NewSplitter will return a writer you can write data to, and the file will be split into separate fragments.

You must supply a fragment channel, that will output fragments for the data you have written. The channel must accept data while you write to the spliter.

For each fragment the SHA-1 hash of the data section is returned, along with the raw data of this segment.

When you call Close on the returned Writer, the final fragments will be sent and the channel will be closed.

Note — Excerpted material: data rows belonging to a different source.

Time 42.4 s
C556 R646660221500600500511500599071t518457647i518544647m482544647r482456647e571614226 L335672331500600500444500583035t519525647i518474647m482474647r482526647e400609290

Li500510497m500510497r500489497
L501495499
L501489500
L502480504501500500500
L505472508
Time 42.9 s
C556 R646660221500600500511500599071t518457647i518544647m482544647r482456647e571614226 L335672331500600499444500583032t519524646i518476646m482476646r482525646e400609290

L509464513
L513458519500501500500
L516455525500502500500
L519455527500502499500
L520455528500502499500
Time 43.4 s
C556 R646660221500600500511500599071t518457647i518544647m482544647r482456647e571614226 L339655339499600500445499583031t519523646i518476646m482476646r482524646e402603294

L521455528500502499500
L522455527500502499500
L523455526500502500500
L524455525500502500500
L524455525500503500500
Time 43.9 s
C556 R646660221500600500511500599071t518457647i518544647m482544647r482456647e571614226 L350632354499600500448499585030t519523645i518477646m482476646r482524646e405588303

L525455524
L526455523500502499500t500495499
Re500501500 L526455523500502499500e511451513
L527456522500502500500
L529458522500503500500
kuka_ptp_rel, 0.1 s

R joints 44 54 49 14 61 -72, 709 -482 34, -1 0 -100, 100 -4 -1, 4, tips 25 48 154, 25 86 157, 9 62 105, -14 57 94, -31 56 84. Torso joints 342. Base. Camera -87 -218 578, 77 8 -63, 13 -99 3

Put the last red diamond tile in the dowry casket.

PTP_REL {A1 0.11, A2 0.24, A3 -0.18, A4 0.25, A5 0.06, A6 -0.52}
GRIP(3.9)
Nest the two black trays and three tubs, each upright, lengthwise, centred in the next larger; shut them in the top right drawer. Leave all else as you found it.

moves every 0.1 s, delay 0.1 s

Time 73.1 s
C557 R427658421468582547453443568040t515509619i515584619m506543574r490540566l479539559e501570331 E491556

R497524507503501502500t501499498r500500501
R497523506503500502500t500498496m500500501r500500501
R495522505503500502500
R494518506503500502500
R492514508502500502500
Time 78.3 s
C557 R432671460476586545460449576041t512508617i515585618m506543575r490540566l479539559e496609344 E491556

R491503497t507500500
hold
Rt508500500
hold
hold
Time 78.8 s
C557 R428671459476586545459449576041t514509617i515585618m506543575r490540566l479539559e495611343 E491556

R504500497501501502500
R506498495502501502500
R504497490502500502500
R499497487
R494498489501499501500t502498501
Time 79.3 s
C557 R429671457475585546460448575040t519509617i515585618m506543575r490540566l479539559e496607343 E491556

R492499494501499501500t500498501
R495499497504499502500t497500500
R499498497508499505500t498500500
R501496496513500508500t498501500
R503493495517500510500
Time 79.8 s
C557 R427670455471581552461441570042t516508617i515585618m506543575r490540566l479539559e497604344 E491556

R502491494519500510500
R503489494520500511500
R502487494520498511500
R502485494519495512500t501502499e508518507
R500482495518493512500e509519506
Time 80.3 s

This will deduplicate a buffer of zeros, and return each block on a channel in order.

Code:

// We will write to this
// We set a small buffer
out := make(chan dedup.Fragment, 10)

// This will consume our blocks as they are returned
// and send information about what was received.
info := make(chan int, 0)
go func() {
    n := 0
    size := 0
    for f := range out {
        n++
        if f.New {
            size += len(f.Payload)
        }
    }
    info <- n
    info <- size
}()

// This is our input:
input := bytes.NewBuffer(make([]byte, 50000))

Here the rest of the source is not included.